Saturday, September 24, 2005

M is for Mikrolets, Mosquitos, Men and Marriage

Saturday 24 September 2005
I have experienced new found freedom catching “mikrolets”! I am no longer tied to Daniel and can come and go as I please (within reason) and pay only 10c a journey. It is so much better than catching taxis where I often feel trapped, disempowered and vulnerable. Most of the “mikrolets” have names (as do some of the taxis) blazoned across their fronts and sides and the funniest one I have seen to date is called Teletubbies after the BBC children’s series. There are however some problems with using them as our primary mode of transportation.

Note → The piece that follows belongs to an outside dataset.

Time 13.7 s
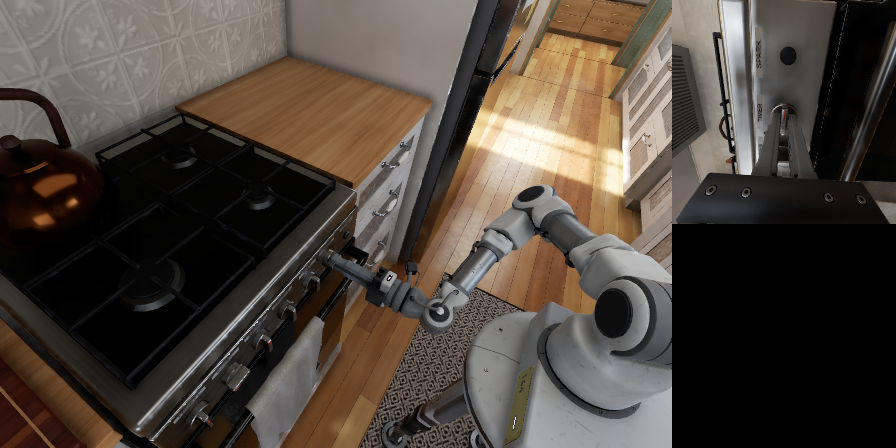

Firstly, they are often so crowded, particularly in the early evening, that we have to wait up to 15 minutes for one that has a seat; there is a constant stream of them but just not enough for the many people who use them. (When leaving for work in the morning we never have to wait more than a couple of minutes because the end of the route is less than 1km from our house). During peak periods, 12 people are packed in like sardines in the back; up to 5 men hanging out the door; and 2 in the front passenger seat. You certainly do not and cannot have issues with personal space. Secondly, when you enter a “mikrolet”, no one moves down but up making it very difficult to navigate your way to a seat at the back. Thirdly, the music is very loud and the bass dominates so that you cannot hear the words to the song and the music is repetitive. The Timorese have a very limited selection of music to choose from, the current popular tunes come from one band in Brazil, and old North American 80s pop/rock bands (Bryan Adams and Bon Jovi are favourites). Fourthly, there is no air conditioning, and the side windows do not open very far (although there is an open doorway) so it is rather hot and stuffy particularly during peak periods when you are jammed up close and personal with other people. An interesting observation I have made is that a number of young men keep a 10c coin for their fare in their ear!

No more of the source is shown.